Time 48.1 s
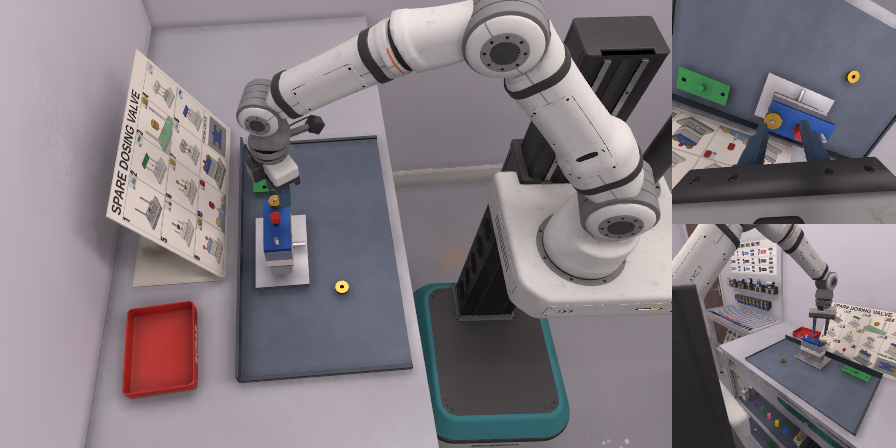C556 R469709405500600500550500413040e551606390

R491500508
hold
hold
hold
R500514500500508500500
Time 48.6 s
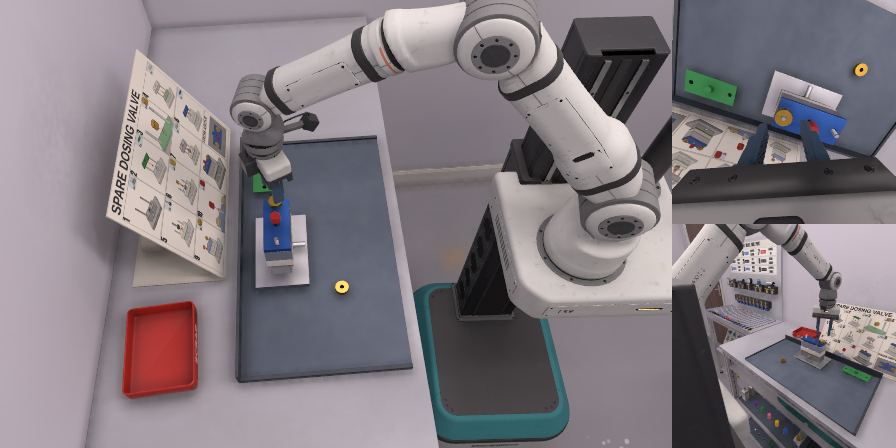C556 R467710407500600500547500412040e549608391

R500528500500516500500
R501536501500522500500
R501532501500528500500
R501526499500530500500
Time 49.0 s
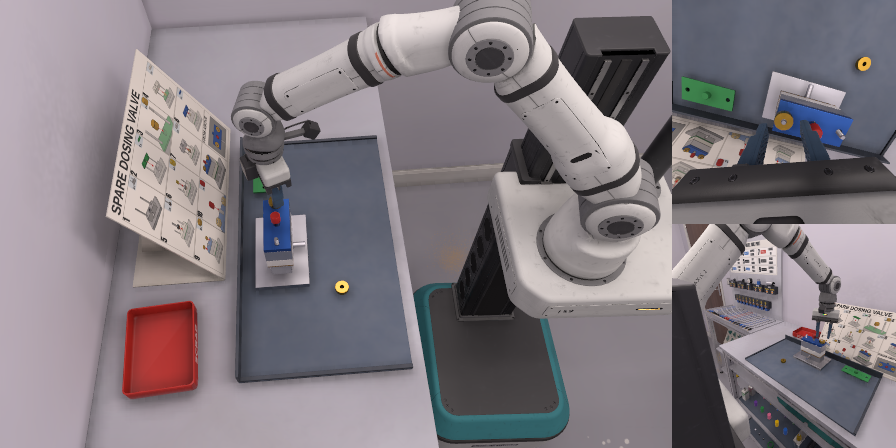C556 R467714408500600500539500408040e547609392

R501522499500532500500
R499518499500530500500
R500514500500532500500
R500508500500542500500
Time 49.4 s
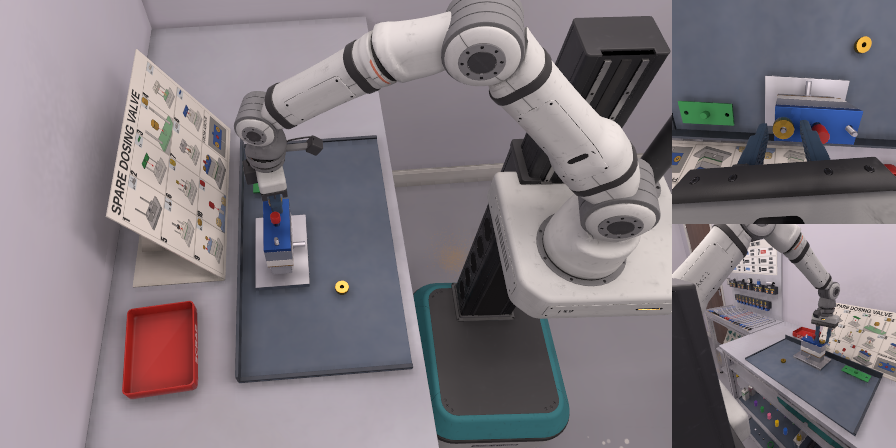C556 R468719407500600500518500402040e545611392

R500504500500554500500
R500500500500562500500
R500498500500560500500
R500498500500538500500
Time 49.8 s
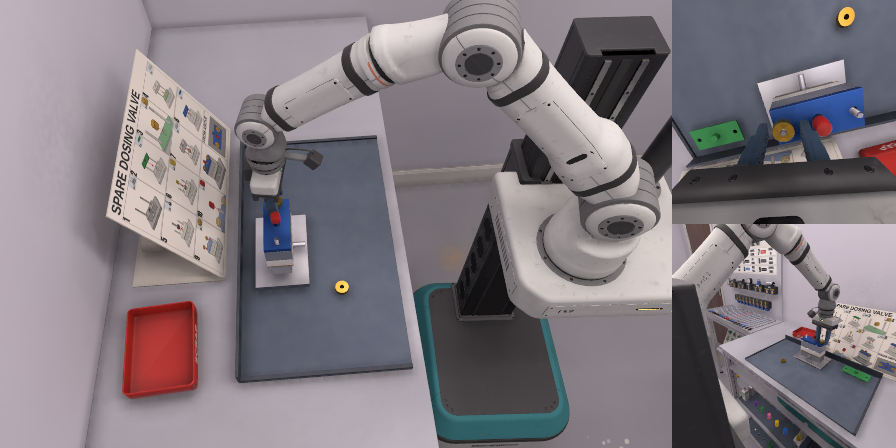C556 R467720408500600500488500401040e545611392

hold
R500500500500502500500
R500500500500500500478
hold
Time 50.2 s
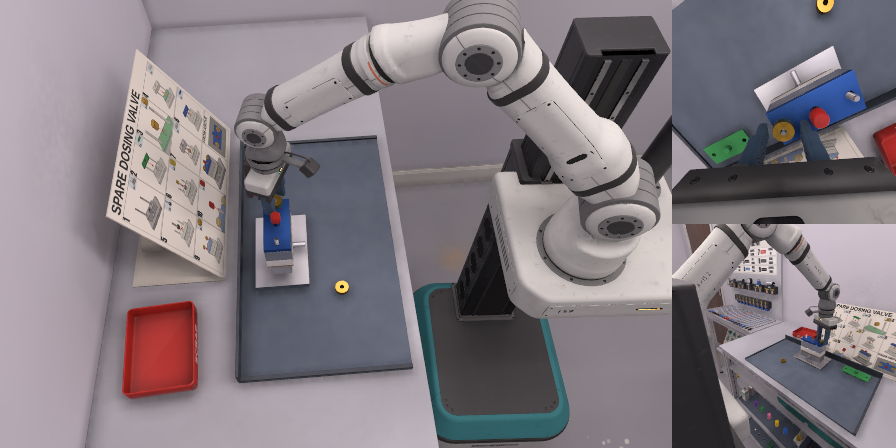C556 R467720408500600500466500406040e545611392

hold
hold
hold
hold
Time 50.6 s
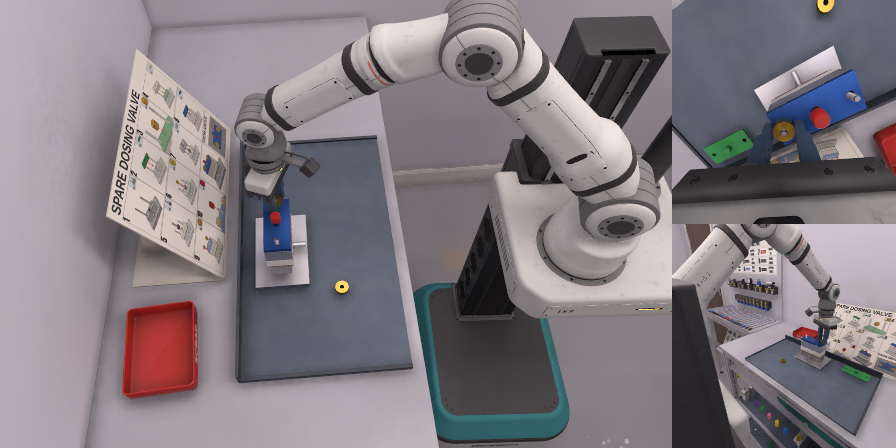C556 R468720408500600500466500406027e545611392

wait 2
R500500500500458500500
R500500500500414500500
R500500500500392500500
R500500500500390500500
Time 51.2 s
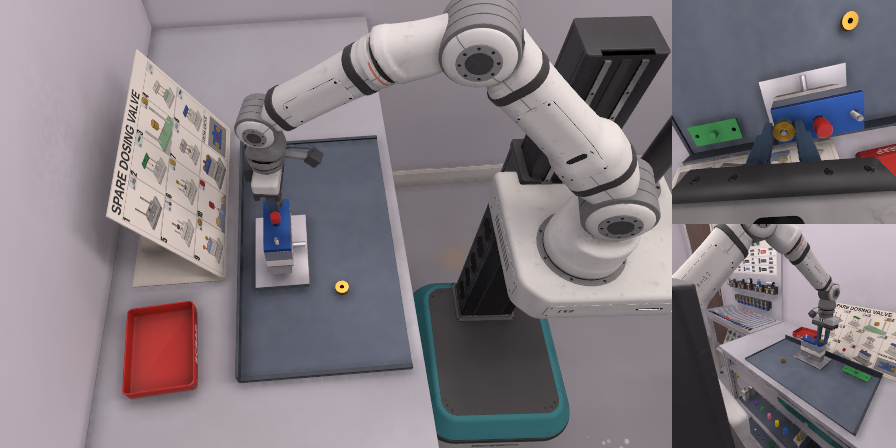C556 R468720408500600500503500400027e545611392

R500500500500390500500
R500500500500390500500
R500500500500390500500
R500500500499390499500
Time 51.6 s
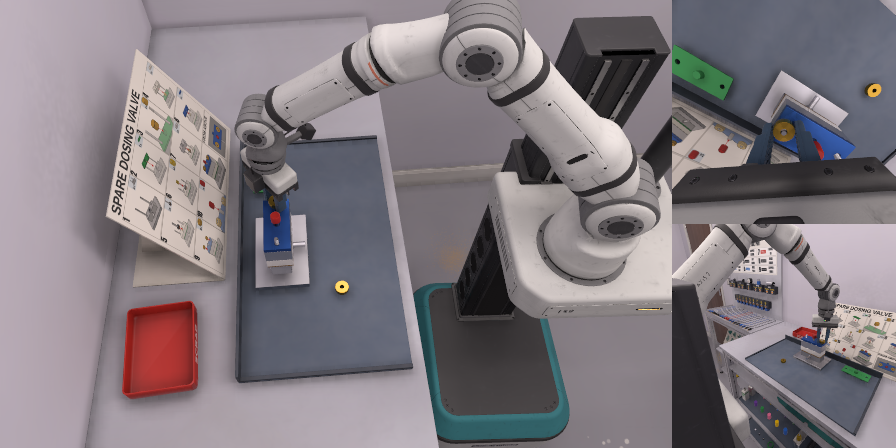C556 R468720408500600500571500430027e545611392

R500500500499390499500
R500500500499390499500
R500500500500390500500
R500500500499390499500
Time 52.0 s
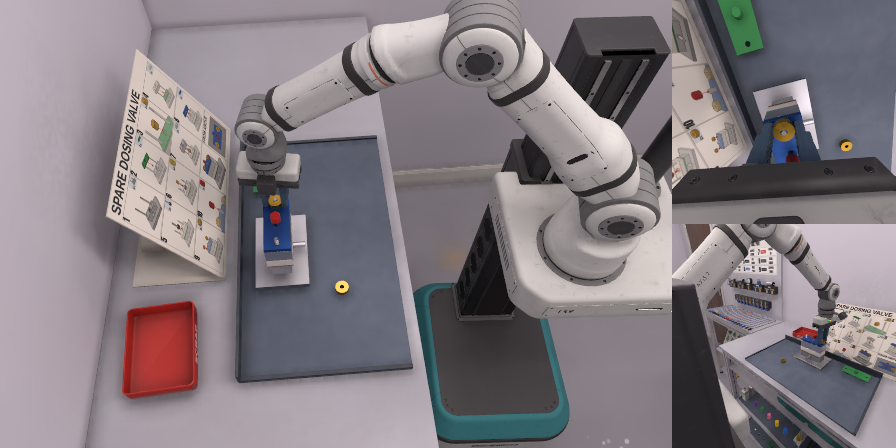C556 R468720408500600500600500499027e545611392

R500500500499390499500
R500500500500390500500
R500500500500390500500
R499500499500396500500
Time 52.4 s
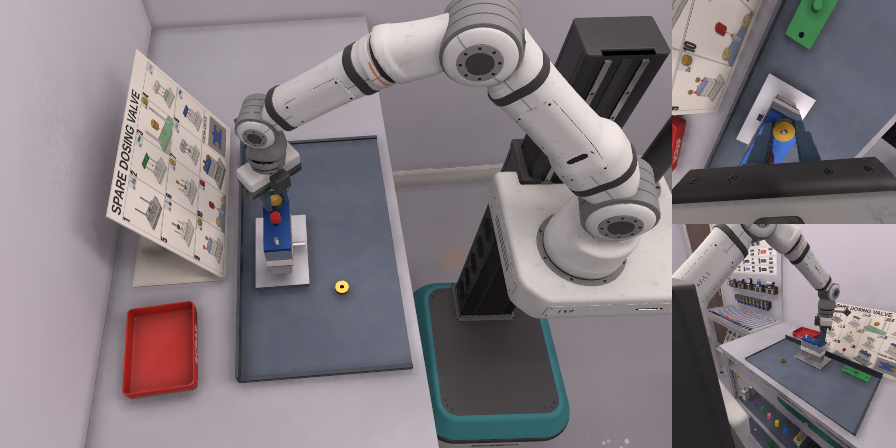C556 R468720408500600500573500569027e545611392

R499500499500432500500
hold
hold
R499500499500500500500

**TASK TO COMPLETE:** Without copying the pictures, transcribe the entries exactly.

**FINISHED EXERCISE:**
Time 48.1 s
C556 R469709405500600500550500413040e551606390

R491500508
hold
hold
hold
R500514500500508500500
Time 48.6 s
C556 R467710407500600500547500412040e549608391

R500528500500516500500
R501536501500522500500
R501532501500528500500
R501526499500530500500
Time 49.0 s
C556 R467714408500600500539500408040e547609392

R501522499500532500500
R499518499500530500500
R500514500500532500500
R500508500500542500500
Time 49.4 s
C556 R468719407500600500518500402040e545611392

R500504500500554500500
R500500500500562500500
R500498500500560500500
R500498500500538500500
Time 49.8 s
C556 R467720408500600500488500401040e545611392

hold
R500500500500502500500
R500500500500500500478
hold
Time 50.2 s
C556 R467720408500600500466500406040e545611392

hold
hold
hold
hold
Time 50.6 s
C556 R468720408500600500466500406027e545611392

wait 2
R500500500500458500500
R500500500500414500500
R500500500500392500500
R500500500500390500500
Time 51.2 s
C556 R468720408500600500503500400027e545611392

R500500500500390500500
R500500500500390500500
R500500500500390500500
R500500500499390499500
Time 51.6 s
C556 R468720408500600500571500430027e545611392

R500500500499390499500
R500500500499390499500
R500500500500390500500
R500500500499390499500
Time 52.0 s
C556 R468720408500600500600500499027e545611392

R500500500499390499500
R500500500500390500500
R500500500500390500500
R499500499500396500500
Time 52.4 s
C556 R468720408500600500573500569027e545611392

R499500499500432500500
hold
hold
R499500499500500500500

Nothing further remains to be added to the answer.